The creation of an open source computing system users control via voice command could generate new opportunities for service providers seeking to differentiate their offerings or develop new custom solutions.
Earlier this month, engineering researchers at the University of Michigan unveiled Sirius, "an open end-to-end standalone speech and vision based intelligent personal assistant (IPA) service similar to Apple’s Siri, Google’s Google Now, Microsoft's Cortana, and Amazon’s Echo." In addition to speech recognition, the IPA includes image matching, a cloud-based question-and-answer system, and natural language processing. The system integrates all capabilities so users can, for example, show a photograph of a restaurant and voice a question — "When does this place close?" according to the developers.

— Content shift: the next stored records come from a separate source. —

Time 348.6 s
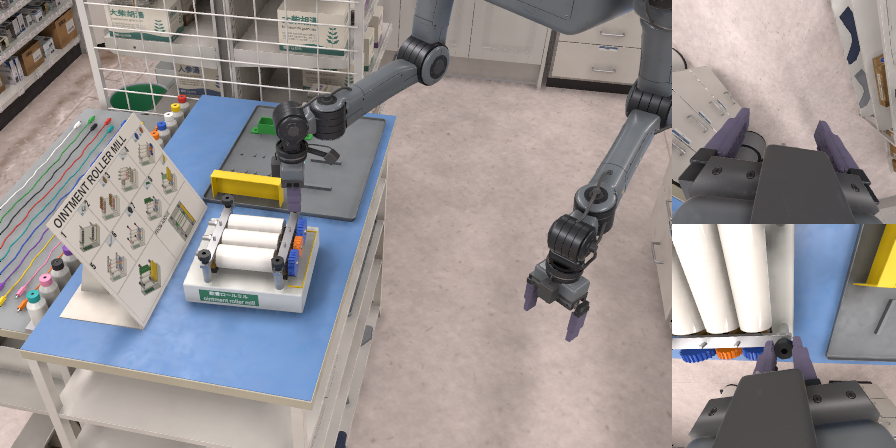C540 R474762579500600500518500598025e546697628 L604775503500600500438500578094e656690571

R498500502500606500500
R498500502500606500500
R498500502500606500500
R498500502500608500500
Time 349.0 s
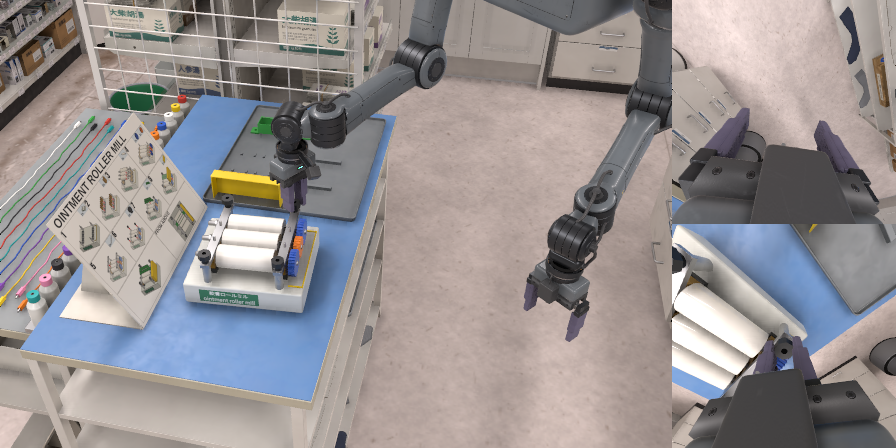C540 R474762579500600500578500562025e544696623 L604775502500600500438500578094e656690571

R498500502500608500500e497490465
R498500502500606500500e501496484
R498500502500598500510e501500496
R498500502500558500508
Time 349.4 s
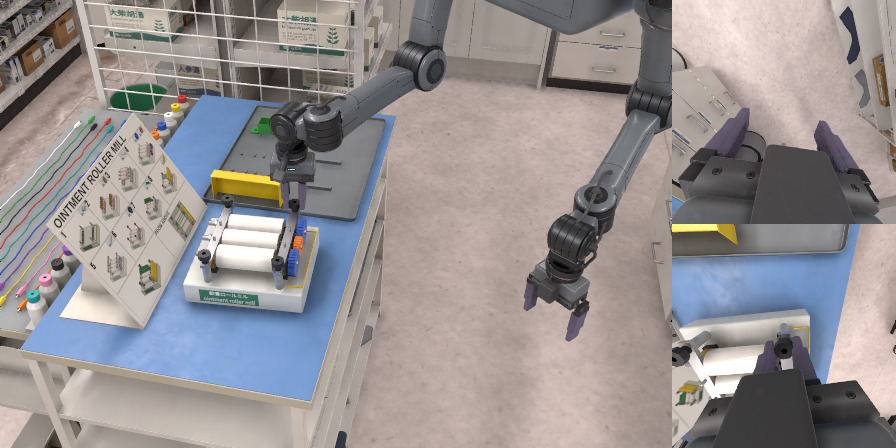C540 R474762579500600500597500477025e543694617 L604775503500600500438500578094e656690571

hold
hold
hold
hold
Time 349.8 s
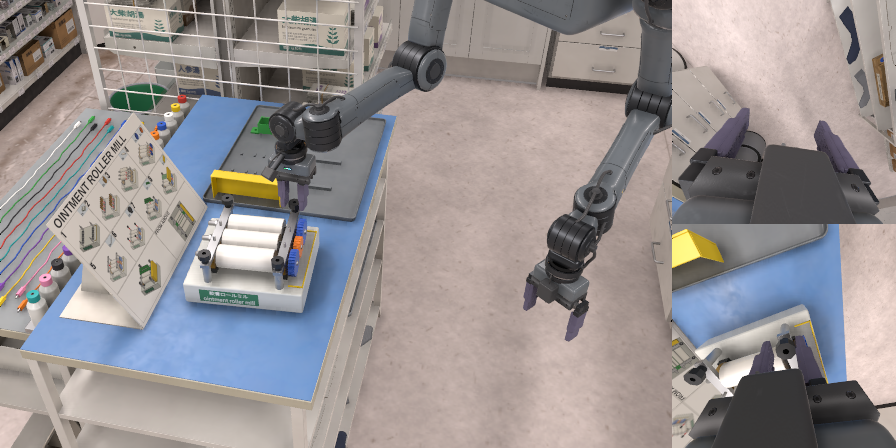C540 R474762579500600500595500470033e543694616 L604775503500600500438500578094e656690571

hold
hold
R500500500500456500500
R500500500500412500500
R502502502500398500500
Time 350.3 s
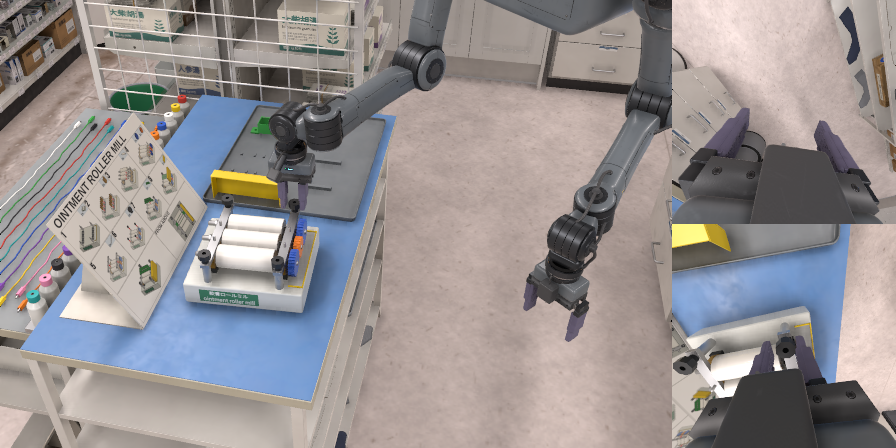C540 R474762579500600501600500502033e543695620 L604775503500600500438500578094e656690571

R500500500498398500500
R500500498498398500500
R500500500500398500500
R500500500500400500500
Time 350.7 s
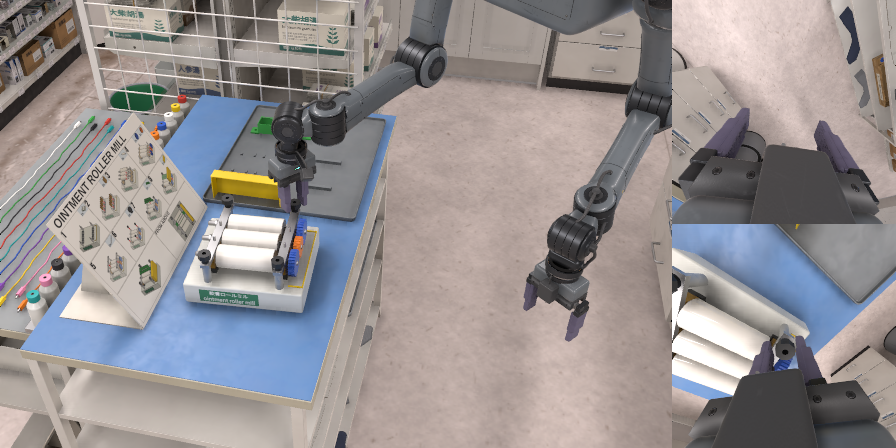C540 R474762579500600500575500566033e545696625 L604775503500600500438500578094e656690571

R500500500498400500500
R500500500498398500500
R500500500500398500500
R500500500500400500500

"I think software providers could incorporate Sirius in varieties of aspects. One example is more advanced automatic machine response on hotlines. For example, you can call Delta and just ask, "When is my flight?" and get the answer right away instead of navigating through depths of the menu. In general, Sirius can be used to provide a more user friendly interface," Yiping Kang, a first-year PhD student at the University of Michigan who worked on Sirius, told Talkin' Cloud. "Sirius could be used to replace most search functionality and enable more advanced and customer services that are easier to use. Of course, this is only one product that could benefit from Sirius. I am sure there are a lot other ways to incorporate Sirius into commercial software."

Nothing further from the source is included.